Brouse did her research. Friends and family sent her articles about Wilmington’s desirability as a startup-friendly locale.

“I seized the moment because we were here,” she said. “I would not have done this anywhere else.”

North Carolina ranks third among the 50 states and the District of Columbia in the increasing number of woman-owned businesses, according to the fifth annual State of Women-Owned Business Report, commissioned by American Express OPEN. This year’s report, released in mid-May uses data from the U.S. Census Bureau’s Survey of Business Owners to track trends from 1997 to 2015.

During that period, the nation saw a nearly 74 percent increase in the number of companies owned by women; North Carolina experienced a nearly 98 percent increase.

Asked why so many women were starting their own businesses in recent years, American Express OPEN’s research adviser Julie Weeks had several theories.

“It follows a general trend of increasing levels of education and of managerial experience [among women],” she said. “Women are better equipped now. They have better connections. There is more talk about the value of controlling their own destiny.”

In other words, Weeks said, women are generally not starting businesses as a last resort when they can’t find a job.

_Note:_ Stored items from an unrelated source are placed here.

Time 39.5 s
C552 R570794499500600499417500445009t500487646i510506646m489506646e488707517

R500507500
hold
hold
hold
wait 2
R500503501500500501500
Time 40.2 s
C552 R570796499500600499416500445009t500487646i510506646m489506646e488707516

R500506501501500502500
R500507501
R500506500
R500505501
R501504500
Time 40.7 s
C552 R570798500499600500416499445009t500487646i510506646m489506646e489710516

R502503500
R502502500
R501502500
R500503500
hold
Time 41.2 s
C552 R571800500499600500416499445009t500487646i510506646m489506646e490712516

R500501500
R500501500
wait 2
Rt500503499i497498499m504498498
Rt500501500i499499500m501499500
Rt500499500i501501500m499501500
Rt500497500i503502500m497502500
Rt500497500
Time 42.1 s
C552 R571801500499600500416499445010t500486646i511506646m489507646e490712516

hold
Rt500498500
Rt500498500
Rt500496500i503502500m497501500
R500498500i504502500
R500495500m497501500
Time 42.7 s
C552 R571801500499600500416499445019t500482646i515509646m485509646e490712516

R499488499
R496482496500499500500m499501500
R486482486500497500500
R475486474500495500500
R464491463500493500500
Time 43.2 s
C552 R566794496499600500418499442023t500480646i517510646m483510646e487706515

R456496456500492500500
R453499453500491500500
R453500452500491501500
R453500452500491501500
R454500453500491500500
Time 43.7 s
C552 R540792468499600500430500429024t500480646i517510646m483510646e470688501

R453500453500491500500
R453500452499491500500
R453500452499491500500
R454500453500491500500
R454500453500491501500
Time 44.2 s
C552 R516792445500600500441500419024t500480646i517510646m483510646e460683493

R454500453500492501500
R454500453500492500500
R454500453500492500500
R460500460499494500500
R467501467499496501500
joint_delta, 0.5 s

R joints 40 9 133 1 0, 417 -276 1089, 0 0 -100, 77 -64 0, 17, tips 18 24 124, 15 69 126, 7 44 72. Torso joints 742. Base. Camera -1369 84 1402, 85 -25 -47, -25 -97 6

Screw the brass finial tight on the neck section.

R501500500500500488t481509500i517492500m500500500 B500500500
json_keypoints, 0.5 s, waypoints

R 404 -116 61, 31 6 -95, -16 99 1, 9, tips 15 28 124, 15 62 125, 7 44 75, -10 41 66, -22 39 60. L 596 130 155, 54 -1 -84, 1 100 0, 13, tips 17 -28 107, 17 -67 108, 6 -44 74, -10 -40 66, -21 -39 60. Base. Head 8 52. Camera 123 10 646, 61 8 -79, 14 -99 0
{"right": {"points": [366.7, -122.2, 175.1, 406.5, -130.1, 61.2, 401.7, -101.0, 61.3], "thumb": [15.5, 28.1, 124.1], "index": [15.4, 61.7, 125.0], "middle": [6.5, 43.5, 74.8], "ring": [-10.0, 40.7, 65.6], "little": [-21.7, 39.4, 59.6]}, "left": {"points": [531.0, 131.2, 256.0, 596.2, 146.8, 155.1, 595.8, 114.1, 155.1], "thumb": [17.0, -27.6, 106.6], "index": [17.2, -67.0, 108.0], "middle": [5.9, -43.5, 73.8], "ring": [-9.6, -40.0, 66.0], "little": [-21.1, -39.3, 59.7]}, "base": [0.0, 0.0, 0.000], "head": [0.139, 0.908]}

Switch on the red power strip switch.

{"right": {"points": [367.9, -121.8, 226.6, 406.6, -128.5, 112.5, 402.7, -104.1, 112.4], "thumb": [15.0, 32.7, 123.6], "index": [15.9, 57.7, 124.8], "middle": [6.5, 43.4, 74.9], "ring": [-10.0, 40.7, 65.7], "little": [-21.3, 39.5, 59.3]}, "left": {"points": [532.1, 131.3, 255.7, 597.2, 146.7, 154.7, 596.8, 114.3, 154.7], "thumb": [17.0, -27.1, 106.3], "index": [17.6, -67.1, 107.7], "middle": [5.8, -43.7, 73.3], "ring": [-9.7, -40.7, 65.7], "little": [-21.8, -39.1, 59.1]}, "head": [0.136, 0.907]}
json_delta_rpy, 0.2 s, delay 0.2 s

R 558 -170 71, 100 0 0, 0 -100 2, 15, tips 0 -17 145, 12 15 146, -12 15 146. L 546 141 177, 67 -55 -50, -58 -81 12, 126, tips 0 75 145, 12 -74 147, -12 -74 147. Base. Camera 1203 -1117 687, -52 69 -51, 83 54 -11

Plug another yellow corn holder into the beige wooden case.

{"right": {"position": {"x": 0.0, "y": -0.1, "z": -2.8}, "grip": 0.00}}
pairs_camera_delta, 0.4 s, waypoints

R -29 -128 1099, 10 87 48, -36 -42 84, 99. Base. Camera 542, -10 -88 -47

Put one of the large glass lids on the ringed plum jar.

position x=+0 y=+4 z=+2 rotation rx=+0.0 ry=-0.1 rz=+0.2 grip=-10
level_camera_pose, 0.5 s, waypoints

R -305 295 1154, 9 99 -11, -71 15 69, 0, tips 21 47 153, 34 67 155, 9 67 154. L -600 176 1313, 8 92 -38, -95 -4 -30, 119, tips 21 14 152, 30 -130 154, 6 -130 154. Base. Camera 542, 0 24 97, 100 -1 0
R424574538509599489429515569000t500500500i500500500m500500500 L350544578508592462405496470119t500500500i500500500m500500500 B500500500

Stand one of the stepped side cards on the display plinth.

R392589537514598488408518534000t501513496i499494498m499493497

The fact is, though, that while many North Carolina women are starting businesses, those businesses aren’t growing as rapidly as their counterparts elsewhere. Weeks pointed out that North Carolina dropped to 20th in the country when it came to woman-owned businesses’ growth in employees and ranked even lower – 45th – in terms of revenue growth.

Julie Orr thinks it may be difficult to make an accurate assessment of employee growth. For some time after she founded Modoc Research in Wilmington in 2005 as a sole proprietorship, staffing levels dipped and rose depending on how many clinical trials the company was involved with.

Modoc Research now has five permanent administrative employees in Wilmington and more than 20 contract workers across the country. While Orr can legally count those contract workers as employees in her bids for clinical trials work, she doubts whether the census picks them up.

Modoc’s revenues, similarly, were “like a roller coaster” for several years, Orr said. But over time, they have grown. Her first year, revenues were just under $1 million. She projects revenues of $5 million for 2015.